Doo doo doo doodoodoodoo
That goddamn line from “Under Pressure” is running around in my head again. An omen, perhaps.
Black Beauty RX7
Someone should just sit down and figure out the exact equation detailing the relationship of [number of times dropped on head as child] to [height of rear spoiler on car]. By the way, people with cars this expensive should not be spotted in the parking lots of recycle shops… A more affordable solution for cash-strapped Fast and Fuuurious wannabes is a haxx0red copy of Gran Turismo, aight?
The voice in my head just said, “Run away!”
A month or so back, my brother and I found a spot from which to escape from people. Most everybody, that is. It’s a dam up in the mountains just a few miles off a major road, but apparently not very well known. We went there both Saturday and Sunday for a few hours of fishing and just to get away from it all. Saturday I caught a reallyreally small largemouth which attacked a lure not much smaller than itself – and that was it as far as our catch for the weekend – but it was enough. Being out on decently sized lakes with no one else in sight was a reward unto itself. Last week was kind of a tipping point for me, you see. I’d had just about enough of the world, I think.
It all started out on Sunday, when I watched an old man collapse in a pool of his own blood and guts on a white tiled floor. I looked into his eyes after calling for help and saw neither fear nor acceptance – just confusion. That disturbed me on a level I hadn’t experienced since thinking about post-death consciousness every night when I was ten or so. His wife cradled his head and sobbingly pleaded with him to stay focused for the twenty minutes it took for the paramedics to arrive. When they came, they put on surgical masks and gloves before touching the old man. When they left, they tracked bloody footprints out the door. I left out the back exit and felt strangely sick when the sunlight hit my face.

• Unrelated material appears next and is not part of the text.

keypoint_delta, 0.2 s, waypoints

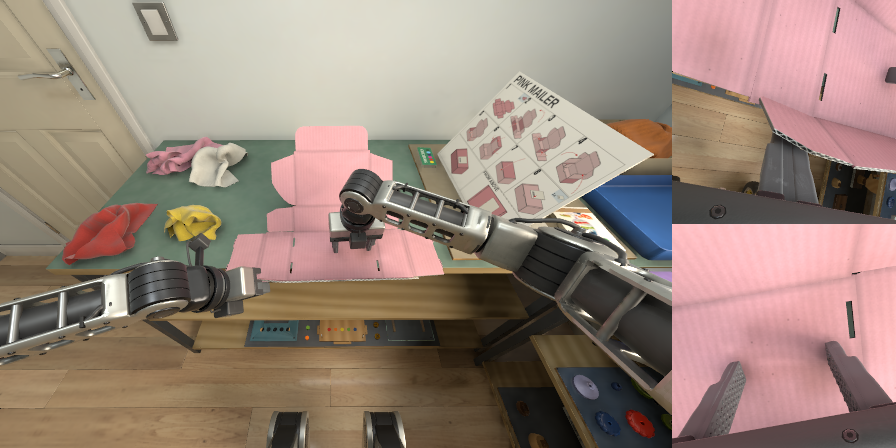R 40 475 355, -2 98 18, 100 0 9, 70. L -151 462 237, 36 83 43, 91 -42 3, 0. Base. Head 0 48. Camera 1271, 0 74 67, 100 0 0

Tuesday I left for a business meeting in Osaka as documented in my previous post. I feel more and more apologetic as the years go on for having to explain why so many of my fellow countrymen are brash, ignorant, racist dunderfucks. On a side note, do you know how much compensation I get from the company for having to spend a night away from home plus 6 meals? Around ten bucks. Ten bucks, as in, fuck me, may I have another? Fuck me. The really sad thing is, it used to be around twenty bucks and people feel really cheated about it having been cut in half. Shit, the last time the union reps came around, I contemplated throwing a handful of pennies at them and saying, “dinner’s on me, assholes.”

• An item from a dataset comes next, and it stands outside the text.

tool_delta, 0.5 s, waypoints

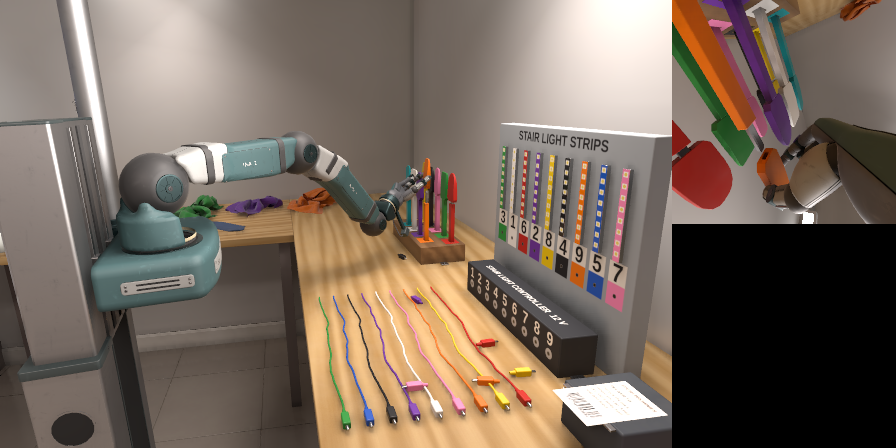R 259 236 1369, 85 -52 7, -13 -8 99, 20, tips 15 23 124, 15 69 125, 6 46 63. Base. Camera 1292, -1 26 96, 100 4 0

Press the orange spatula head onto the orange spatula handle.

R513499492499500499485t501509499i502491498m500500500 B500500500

Wednesday I came back from said business trip on a bus directly through a fairly major typhoon. Luckily, I was tired as hell and the huge bus windows amplified the lightning into a trippy ambient light show. I zoned out to this and stopped watching the realtime destruction reports on the TV mounted in the center aisle. Crossing over the longest suspension bridge in the world to my island in heavy winds was kind of tense, though (Bus driver on radio to dispatcher: “Advise others to turn back. Brakes are sluggish and we are moving forward even though I’m not using the gas.”). Cool.
Thursday, the pipes under our kitchen sink decided to burst. Fortunately, my girlfriend and my little brother took care of it and I only saw the aftermath: Everything previously under the sink on my kitchen floor, cupboards being dried out with electric fan. Yes, Nam and Adam handled the crisis and my late arrival/presence was superfluous. Genuinely cool.

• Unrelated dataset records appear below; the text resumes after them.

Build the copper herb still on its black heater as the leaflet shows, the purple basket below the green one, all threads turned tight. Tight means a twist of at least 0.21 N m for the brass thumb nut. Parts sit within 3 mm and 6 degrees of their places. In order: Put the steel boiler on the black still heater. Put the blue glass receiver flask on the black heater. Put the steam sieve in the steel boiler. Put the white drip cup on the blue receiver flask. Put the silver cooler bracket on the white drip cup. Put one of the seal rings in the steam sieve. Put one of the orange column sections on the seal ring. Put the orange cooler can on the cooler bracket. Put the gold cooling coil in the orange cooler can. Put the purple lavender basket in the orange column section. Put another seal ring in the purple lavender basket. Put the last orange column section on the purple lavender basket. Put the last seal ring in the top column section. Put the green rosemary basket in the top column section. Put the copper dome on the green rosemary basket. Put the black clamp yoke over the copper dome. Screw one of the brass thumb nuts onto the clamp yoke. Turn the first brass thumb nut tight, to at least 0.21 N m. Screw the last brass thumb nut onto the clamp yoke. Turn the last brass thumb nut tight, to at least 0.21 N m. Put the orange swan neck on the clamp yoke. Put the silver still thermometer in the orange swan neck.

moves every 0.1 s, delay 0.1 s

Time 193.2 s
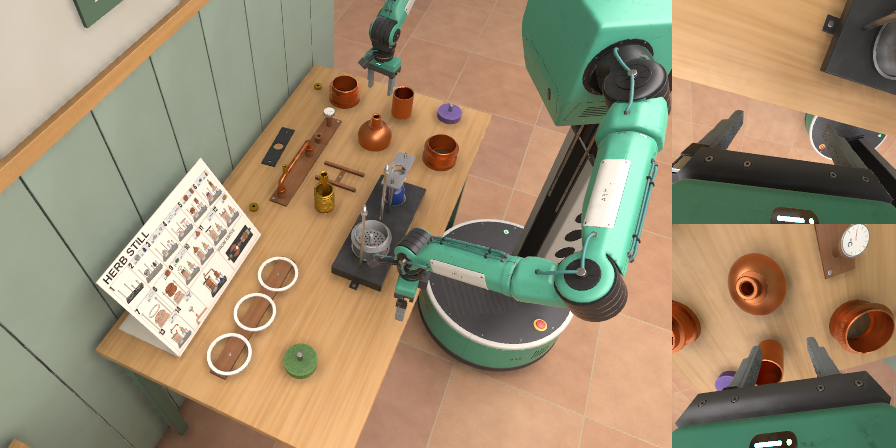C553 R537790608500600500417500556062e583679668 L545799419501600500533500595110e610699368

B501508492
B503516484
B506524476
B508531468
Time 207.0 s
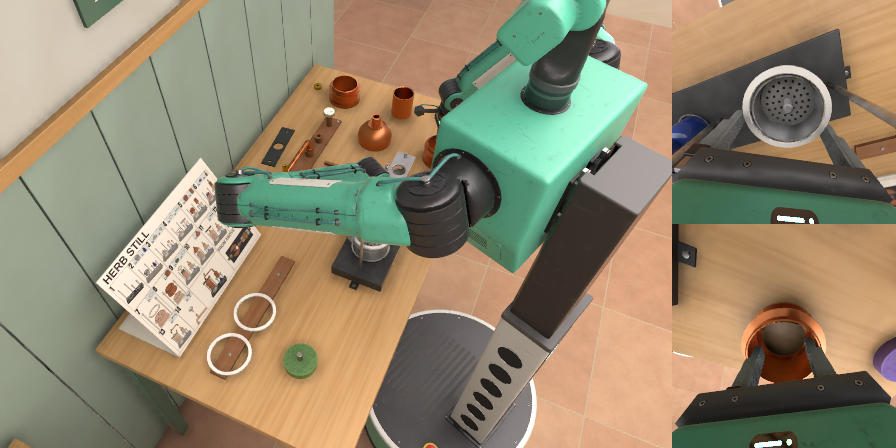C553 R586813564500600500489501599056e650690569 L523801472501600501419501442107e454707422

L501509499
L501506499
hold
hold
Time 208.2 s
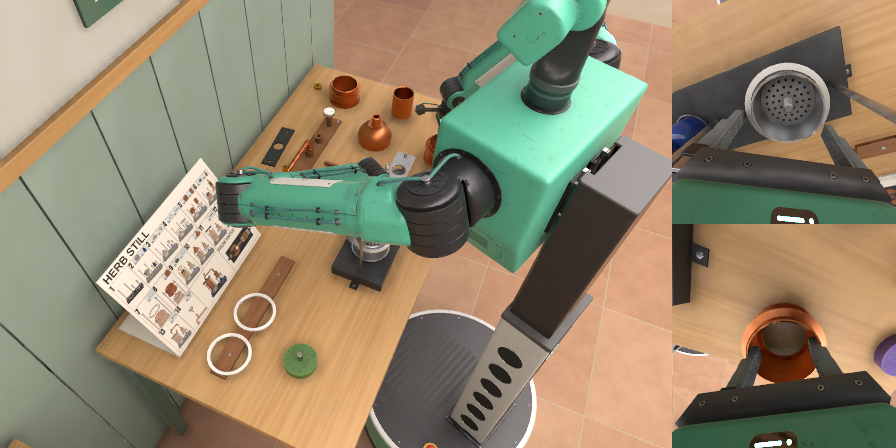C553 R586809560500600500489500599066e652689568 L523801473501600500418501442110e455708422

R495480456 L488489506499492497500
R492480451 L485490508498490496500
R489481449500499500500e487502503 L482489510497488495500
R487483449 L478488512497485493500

Friday I got in a huge fight with my girlfriend, but I sucked it all up because I was so tired and in a “gee this isn’t fair, but beat me up emotionally anyway” state of mind. (By the way, the whole fight was probably all my fault, even though I’ll never admit it.)
So by the time Saturday and Sunday rolled around, I was ready for 12-hour slumber sessions followed by the Nature Boy routine. Our new hideaway did not disappoint. Bunny rabbits, deer, and baby bass. And on Saturday, I even forgot to take my cellphone.